Lo sportello “Liberiamoci dalla Violenza” è aperto dal 2 dicembre scorso. Ospitato nel Consultorio Familiare di Modena, accoglie gli “uomini violenti” ogni venerdì pomeriggio, ovvero quando l’affluenza è minore e possono avere una maggiore riservatezza. 3665711079 è invece il numero del centralino che permette di contattare gli operatori tutti i giorni dalle 13 alle 15. Giorgio Penuti, Alessandro De Rosa, Paolo De Pascolis sono i tre psicologi che lavorano presso lo sportello e che accompagnano gli utenti in un lento percorso di riabilitazione. Chiunque può rivolgersi al servizio, anche se è richiesto a tossicodipendenti e alcolisti di disintossicarsi in precedenza. Il percorso di “cura” segue diverse tappe, dagli incontri individuali fino a quelli collettivi e gli operatori sono periodicamente formati dagli esperti stranieri provenienti da tutta Europa.

“La nostra, – continua Monica Dotti, – è stata una sfida fin dall’inizio. Non sapevamo quanti uomini sarebbero venuti e i risultati sono stati sorprendenti. Abbiamo fatto una grande operazione di informazione nei servizi perché tutti fossero a conoscenza dell’opportunità: è importante che gli uomini vengano per loro volontà, è il primo passo verso il cambiamento. Non dimentichiamo che occupandoci degli uomini violenti, tuteliamo in primo luogo donne e minori”. Ad essere assistiti fino adesso circa 27 uomini, per la maggior parte italiani (solo due gli stranieri registrati) e di età che stanno nella fascia 36\50 anni. Il livello di educazione in questi casi non supera il diploma di scuola media e il ceto sociale caratterizzato è quello medio-alto.

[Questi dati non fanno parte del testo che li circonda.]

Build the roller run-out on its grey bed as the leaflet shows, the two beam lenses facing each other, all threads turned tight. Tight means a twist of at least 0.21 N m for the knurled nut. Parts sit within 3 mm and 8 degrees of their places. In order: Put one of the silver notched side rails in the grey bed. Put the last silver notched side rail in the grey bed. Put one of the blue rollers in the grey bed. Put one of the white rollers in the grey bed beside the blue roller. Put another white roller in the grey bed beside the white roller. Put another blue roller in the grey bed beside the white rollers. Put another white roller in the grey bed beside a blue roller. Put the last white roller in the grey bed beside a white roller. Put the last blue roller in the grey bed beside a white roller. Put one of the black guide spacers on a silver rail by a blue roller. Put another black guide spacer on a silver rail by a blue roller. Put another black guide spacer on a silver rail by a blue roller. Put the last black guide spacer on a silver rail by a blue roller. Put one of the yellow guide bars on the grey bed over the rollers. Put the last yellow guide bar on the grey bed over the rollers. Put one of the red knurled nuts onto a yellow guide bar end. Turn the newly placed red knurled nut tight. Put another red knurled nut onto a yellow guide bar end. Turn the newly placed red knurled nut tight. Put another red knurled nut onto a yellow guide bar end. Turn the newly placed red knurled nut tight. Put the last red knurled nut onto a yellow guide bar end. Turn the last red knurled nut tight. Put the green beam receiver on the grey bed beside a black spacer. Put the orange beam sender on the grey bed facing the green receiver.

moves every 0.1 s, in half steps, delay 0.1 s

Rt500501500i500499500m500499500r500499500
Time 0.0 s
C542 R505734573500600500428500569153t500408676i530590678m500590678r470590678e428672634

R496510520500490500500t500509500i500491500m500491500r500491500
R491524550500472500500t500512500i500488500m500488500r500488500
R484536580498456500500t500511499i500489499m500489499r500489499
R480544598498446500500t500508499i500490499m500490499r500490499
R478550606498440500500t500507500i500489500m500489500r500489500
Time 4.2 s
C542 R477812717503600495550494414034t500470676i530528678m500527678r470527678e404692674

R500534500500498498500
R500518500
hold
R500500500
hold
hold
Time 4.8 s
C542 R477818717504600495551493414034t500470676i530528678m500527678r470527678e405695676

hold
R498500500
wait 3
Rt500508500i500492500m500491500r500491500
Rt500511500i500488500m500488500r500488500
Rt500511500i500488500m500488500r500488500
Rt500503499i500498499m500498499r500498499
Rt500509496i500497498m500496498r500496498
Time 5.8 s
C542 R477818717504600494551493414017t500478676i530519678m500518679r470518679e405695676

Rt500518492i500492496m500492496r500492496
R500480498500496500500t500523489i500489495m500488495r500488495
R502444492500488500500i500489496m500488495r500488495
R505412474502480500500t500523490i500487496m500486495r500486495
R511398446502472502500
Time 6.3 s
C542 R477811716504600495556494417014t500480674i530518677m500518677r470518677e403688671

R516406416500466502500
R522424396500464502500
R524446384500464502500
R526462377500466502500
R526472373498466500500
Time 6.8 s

Analisi statistiche molto difficili da fare in un contesto in cui in primo luogo regna il sommerso, come ricorda la responsabile: “L’Emilia Romagna stando ai dati è la regione con il numero più alto di feminicidi, ma non dimentichiamo che in Italia il 96% delle donne non denuncia la violenza subita da uomini, padri o mariti. È un dato molto pericoloso, che impedisce a servizi e operatori di intervenire concretamente. Per questo raggiungere gli uomini violenti potrebbe permettere di arrivare là dove la paura di denunciare ci toglie qualsiasi strumento d’azione”.

A fare formazione agli operatori dello sportello modenese sono gli esperti del centro di Oslo, che sottolineano l’importanza di una cultura contro la violenza che sia insegnata nelle scuole e negli ambiti familiari. “Il problema è che in Italia, – conclude Dotti, – siamo molto indietro sulla faccenda. Non esistono centri pubblici di questo tipo e soprattutto siamo in un contesto culturale in cui la violenza è largamente tollerata. Se cominciamo a chiudere gli occhi su piccoli episodi, poi non sappiamo più qual è il limite tra cosa è violento e cosa non lo è”. Educazione e cultura per prevenire e uno sportello per assistere i responsabili di violenze su donne e minori: sono gli ingredienti di un progetto sperimentale che da Modena spera di estendersi progressivamente in tutta l’Italia.